Encyclopedia of the Great Plains

David J. Wishart, Editor


SUSTAINABLE AGRICULTURE

To maintain human economic activity and quality of life in the Great Plains, it is essential to develop a strategy that efficiently uses and conserves natural resources over the long term. Agriculture provides the opportunity to use the water, soil, and other renewable resources of the Plains, but strategies and systems for crop, forage, and livestock production need to be designed for maximum sustainability. This means an agriculture that does not overly exploit or deplete these resources, an agriculture that is productive, economically sound, environmentally benign, and socially viable. One of the most successful models that meets these criteria, including maintaining rural communities, is a sustainable agriculture based on renewable resources, private farm ownership, and family farming units.

What defines the Plains climate for agriculture is a rate of evapotranspiration (water loss from soil and plants) that exceeds the rate of rainfall for an important part of the crop-growing season. There are many ways to compensate for this adverse climate, all involving capturing and storing moisture in the soil so that it will be available when crops are growing. They include reduced or zero tillage during land preparation, choosing crops that have low water needs, planting lower crop populations that will use less water, and managing weeds in a way that limits their water use. Application of chemical herbicides, coupled with minimum or zero tillage, can drastically reduce water loss from the soil surface, but there is the potential hazard of chemical contact by human applicators or nontarget members of the ecosystem. Woody perennial windbreaks can reduce transpiration from crops and increase production. A combination of these water-saving and harvesting methods makes maximum possible use of accumulated water storage from snow and rain.

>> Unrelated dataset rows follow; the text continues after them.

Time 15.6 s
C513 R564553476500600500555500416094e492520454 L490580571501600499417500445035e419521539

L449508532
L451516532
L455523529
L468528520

Irrigation was long used in the Great Plains by Native Americans and later by European American immigrants who settled near rivers. There is now a large irrigated acreage in Nebraska, western Kansas, the Texas Panhandle, and southern Alberta. Although some acres depend on surface water supplies that are renewed each year, a large portion of irrigation in the Central and Southern Plains comes from the Ogallala Aquifer. During the past two decades this source of groundwater has been seriously depleted, especially in the Southern Plains. Farmers there have shifted from irrigated corn to less demanding crops such as grain sorghum and cotton. The Ogallala Aquifer is recharged through the Sandhills of Nebraska and from playa lakes on the Southern Plains, and thus can recuperate if irrigation is curtailed. Deeper aquifers below the Ogallala are composed of fossil water that, once depleted, is lost. Although irrigated production of cereals such as corn, grain sorghum, and wheat has been profitable over the past five decades, it is unlikely that production will continue, because Plains farmers have to compete with farmers farther east in the United States and in other countries with better rainfall conditions and much lower production costs. It is likely that scarce irrigation will be used only on specialty, higher-value crops in the future, hence the importance of sustainable agriculture.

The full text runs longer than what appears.